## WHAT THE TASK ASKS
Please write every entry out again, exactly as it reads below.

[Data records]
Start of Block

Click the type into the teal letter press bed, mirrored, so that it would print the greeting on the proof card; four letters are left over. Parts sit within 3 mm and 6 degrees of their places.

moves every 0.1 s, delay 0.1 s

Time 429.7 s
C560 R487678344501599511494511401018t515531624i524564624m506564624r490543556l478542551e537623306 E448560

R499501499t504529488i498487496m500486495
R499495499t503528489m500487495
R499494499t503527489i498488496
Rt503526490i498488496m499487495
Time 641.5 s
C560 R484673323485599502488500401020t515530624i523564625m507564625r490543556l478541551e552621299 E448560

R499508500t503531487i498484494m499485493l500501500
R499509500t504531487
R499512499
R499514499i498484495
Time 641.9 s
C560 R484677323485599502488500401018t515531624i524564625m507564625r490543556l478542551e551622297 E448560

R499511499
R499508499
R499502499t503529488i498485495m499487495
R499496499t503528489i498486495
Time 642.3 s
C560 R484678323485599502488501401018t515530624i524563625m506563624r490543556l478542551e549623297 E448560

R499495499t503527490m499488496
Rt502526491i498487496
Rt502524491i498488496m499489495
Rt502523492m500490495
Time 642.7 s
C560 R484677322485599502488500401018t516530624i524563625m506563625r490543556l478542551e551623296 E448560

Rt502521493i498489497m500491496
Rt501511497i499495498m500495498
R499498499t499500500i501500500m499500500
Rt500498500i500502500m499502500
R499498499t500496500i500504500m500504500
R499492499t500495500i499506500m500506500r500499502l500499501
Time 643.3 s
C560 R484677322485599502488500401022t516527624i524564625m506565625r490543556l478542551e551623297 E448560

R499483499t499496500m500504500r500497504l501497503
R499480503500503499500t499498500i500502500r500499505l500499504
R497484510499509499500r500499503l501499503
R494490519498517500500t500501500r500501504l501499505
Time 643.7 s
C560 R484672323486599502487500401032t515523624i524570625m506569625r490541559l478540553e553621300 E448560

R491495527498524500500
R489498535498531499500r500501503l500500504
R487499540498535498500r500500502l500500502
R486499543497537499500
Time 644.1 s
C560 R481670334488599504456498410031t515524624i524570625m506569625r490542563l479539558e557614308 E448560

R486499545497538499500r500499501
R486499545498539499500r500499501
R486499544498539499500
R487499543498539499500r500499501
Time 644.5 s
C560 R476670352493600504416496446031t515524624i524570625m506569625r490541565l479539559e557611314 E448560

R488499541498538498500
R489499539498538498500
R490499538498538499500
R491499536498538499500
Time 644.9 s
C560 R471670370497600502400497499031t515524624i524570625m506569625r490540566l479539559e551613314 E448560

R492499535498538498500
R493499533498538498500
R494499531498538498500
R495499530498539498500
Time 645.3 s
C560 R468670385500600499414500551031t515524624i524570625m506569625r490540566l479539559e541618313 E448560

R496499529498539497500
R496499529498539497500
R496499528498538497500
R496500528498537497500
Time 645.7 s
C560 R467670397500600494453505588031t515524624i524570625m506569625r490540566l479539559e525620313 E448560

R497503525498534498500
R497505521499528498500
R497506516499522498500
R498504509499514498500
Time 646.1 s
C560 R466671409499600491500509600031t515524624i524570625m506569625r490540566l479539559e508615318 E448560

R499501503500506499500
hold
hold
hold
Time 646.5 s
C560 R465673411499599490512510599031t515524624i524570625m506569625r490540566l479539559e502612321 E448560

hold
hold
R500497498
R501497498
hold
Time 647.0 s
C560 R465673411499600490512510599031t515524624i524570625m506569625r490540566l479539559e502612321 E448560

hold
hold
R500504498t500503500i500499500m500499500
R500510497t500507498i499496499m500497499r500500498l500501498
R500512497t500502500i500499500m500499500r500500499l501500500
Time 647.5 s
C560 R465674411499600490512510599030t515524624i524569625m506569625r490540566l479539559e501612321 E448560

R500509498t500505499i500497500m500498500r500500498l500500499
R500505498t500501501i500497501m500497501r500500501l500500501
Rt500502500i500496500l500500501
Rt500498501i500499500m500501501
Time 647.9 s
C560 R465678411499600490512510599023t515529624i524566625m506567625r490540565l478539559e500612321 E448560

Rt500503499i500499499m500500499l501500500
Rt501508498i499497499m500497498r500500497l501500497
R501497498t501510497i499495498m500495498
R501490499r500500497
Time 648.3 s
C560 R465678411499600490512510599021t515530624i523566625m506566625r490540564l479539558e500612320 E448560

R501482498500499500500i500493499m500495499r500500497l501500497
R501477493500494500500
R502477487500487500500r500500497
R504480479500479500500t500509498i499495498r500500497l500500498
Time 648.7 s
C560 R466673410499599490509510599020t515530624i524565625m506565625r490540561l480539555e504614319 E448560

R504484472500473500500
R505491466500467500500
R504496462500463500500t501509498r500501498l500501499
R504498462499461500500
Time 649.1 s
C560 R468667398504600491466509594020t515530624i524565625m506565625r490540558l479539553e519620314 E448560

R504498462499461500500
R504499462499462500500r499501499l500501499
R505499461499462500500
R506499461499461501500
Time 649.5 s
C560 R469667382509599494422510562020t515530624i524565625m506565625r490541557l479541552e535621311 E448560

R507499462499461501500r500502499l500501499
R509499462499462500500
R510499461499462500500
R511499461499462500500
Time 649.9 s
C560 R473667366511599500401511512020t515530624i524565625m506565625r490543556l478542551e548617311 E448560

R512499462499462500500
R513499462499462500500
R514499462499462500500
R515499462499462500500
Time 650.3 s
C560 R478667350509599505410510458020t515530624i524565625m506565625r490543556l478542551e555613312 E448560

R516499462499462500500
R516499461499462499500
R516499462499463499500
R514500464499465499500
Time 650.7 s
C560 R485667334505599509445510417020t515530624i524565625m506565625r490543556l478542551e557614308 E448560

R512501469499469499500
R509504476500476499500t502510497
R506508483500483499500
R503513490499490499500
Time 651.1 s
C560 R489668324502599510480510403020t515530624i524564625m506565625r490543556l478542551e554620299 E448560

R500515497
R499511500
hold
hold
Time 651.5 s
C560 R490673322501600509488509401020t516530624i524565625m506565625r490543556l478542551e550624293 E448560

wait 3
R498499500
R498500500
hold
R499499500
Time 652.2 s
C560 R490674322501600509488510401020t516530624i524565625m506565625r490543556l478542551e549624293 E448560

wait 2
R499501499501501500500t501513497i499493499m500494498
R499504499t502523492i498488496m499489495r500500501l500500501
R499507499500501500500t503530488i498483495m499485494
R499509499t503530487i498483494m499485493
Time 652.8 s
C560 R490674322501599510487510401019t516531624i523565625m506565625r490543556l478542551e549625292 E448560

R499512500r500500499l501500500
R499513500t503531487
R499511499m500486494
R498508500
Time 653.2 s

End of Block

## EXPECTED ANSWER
Click the type into the teal letter press bed, mirrored, so that it would print the greeting on the proof card; four letters are left over. Parts sit within 3 mm and 6 degrees of their places.

moves every 0.1 s, delay 0.1 s

Time 429.7 s
C560 R487678344501599511494511401018t515531624i524564624m506564624r490543556l478542551e537623306 E448560

R499501499t504529488i498487496m500486495
R499495499t503528489m500487495
R499494499t503527489i498488496
Rt503526490i498488496m499487495
Time 641.5 s
C560 R484673323485599502488500401020t515530624i523564625m507564625r490543556l478541551e552621299 E448560

R499508500t503531487i498484494m499485493l500501500
R499509500t504531487
R499512499
R499514499i498484495
Time 641.9 s
C560 R484677323485599502488500401018t515531624i524564625m507564625r490543556l478542551e551622297 E448560

R499511499
R499508499
R499502499t503529488i498485495m499487495
R499496499t503528489i498486495
Time 642.3 s
C560 R484678323485599502488501401018t515530624i524563625m506563624r490543556l478542551e549623297 E448560

R499495499t503527490m499488496
Rt502526491i498487496
Rt502524491i498488496m499489495
Rt502523492m500490495
Time 642.7 s
C560 R484677322485599502488500401018t516530624i524563625m506563625r490543556l478542551e551623296 E448560

Rt502521493i498489497m500491496
Rt501511497i499495498m500495498
R499498499t499500500i501500500m499500500
Rt500498500i500502500m499502500
R499498499t500496500i500504500m500504500
R499492499t500495500i499506500m500506500r500499502l500499501
Time 643.3 s
C560 R484677322485599502488500401022t516527624i524564625m506565625r490543556l478542551e551623297 E448560

R499483499t499496500m500504500r500497504l501497503
R499480503500503499500t499498500i500502500r500499505l500499504
R497484510499509499500r500499503l501499503
R494490519498517500500t500501500r500501504l501499505
Time 643.7 s
C560 R484672323486599502487500401032t515523624i524570625m506569625r490541559l478540553e553621300 E448560

R491495527498524500500
R489498535498531499500r500501503l500500504
R487499540498535498500r500500502l500500502
R486499543497537499500
Time 644.1 s
C560 R481670334488599504456498410031t515524624i524570625m506569625r490542563l479539558e557614308 E448560

R486499545497538499500r500499501
R486499545498539499500r500499501
R486499544498539499500
R487499543498539499500r500499501
Time 644.5 s
C560 R476670352493600504416496446031t515524624i524570625m506569625r490541565l479539559e557611314 E448560

R488499541498538498500
R489499539498538498500
R490499538498538499500
R491499536498538499500
Time 644.9 s
C560 R471670370497600502400497499031t515524624i524570625m506569625r490540566l479539559e551613314 E448560

R492499535498538498500
R493499533498538498500
R494499531498538498500
R495499530498539498500
Time 645.3 s
C560 R468670385500600499414500551031t515524624i524570625m506569625r490540566l479539559e541618313 E448560

R496499529498539497500
R496499529498539497500
R496499528498538497500
R496500528498537497500
Time 645.7 s
C560 R467670397500600494453505588031t515524624i524570625m506569625r490540566l479539559e525620313 E448560

R497503525498534498500
R497505521499528498500
R497506516499522498500
R498504509499514498500
Time 646.1 s
C560 R466671409499600491500509600031t515524624i524570625m506569625r490540566l479539559e508615318 E448560

R499501503500506499500
hold
hold
hold
Time 646.5 s
C560 R465673411499599490512510599031t515524624i524570625m506569625r490540566l479539559e502612321 E448560

hold
hold
R500497498
R501497498
hold
Time 647.0 s
C560 R465673411499600490512510599031t515524624i524570625m506569625r490540566l479539559e502612321 E448560

hold
hold
R500504498t500503500i500499500m500499500
R500510497t500507498i499496499m500497499r500500498l500501498
R500512497t500502500i500499500m500499500r500500499l501500500
Time 647.5 s
C560 R465674411499600490512510599030t515524624i524569625m506569625r490540566l479539559e501612321 E448560

R500509498t500505499i500497500m500498500r500500498l500500499
R500505498t500501501i500497501m500497501r500500501l500500501
Rt500502500i500496500l500500501
Rt500498501i500499500m500501501
Time 647.9 s
C560 R465678411499600490512510599023t515529624i524566625m506567625r490540565l478539559e500612321 E448560

Rt500503499i500499499m500500499l501500500
Rt501508498i499497499m500497498r500500497l501500497
R501497498t501510497i499495498m500495498
R501490499r500500497
Time 648.3 s
C560 R465678411499600490512510599021t515530624i523566625m506566625r490540564l479539558e500612320 E448560

R501482498500499500500i500493499m500495499r500500497l501500497
R501477493500494500500
R502477487500487500500r500500497
R504480479500479500500t500509498i499495498r500500497l500500498
Time 648.7 s
C560 R466673410499599490509510599020t515530624i524565625m506565625r490540561l480539555e504614319 E448560

R504484472500473500500
R505491466500467500500
R504496462500463500500t501509498r500501498l500501499
R504498462499461500500
Time 649.1 s
C560 R468667398504600491466509594020t515530624i524565625m506565625r490540558l479539553e519620314 E448560

R504498462499461500500
R504499462499462500500r499501499l500501499
R505499461499462500500
R506499461499461501500
Time 649.5 s
C560 R469667382509599494422510562020t515530624i524565625m506565625r490541557l479541552e535621311 E448560

R507499462499461501500r500502499l500501499
R509499462499462500500
R510499461499462500500
R511499461499462500500
Time 649.9 s
C560 R473667366511599500401511512020t515530624i524565625m506565625r490543556l478542551e548617311 E448560

R512499462499462500500
R513499462499462500500
R514499462499462500500
R515499462499462500500
Time 650.3 s
C560 R478667350509599505410510458020t515530624i524565625m506565625r490543556l478542551e555613312 E448560

R516499462499462500500
R516499461499462499500
R516499462499463499500
R514500464499465499500
Time 650.7 s
C560 R485667334505599509445510417020t515530624i524565625m506565625r490543556l478542551e557614308 E448560

R512501469499469499500
R509504476500476499500t502510497
R506508483500483499500
R503513490499490499500
Time 651.1 s
C560 R489668324502599510480510403020t515530624i524564625m506565625r490543556l478542551e554620299 E448560

R500515497
R499511500
hold
hold
Time 651.5 s
C560 R490673322501600509488509401020t516530624i524565625m506565625r490543556l478542551e550624293 E448560

wait 3
R498499500
R498500500
hold
R499499500
Time 652.2 s
C560 R490674322501600509488510401020t516530624i524565625m506565625r490543556l478542551e549624293 E448560

wait 2
R499501499501501500500t501513497i499493499m500494498
R499504499t502523492i498488496m499489495r500500501l500500501
R499507499500501500500t503530488i498483495m499485494
R499509499t503530487i498483494m499485493
Time 652.8 s
C560 R490674322501599510487510401019t516531624i523565625m506565625r490543556l478542551e549625292 E448560

R499512500r500500499l501500500
R499513500t503531487
R499511499m500486494
R498508500
Time 653.2 s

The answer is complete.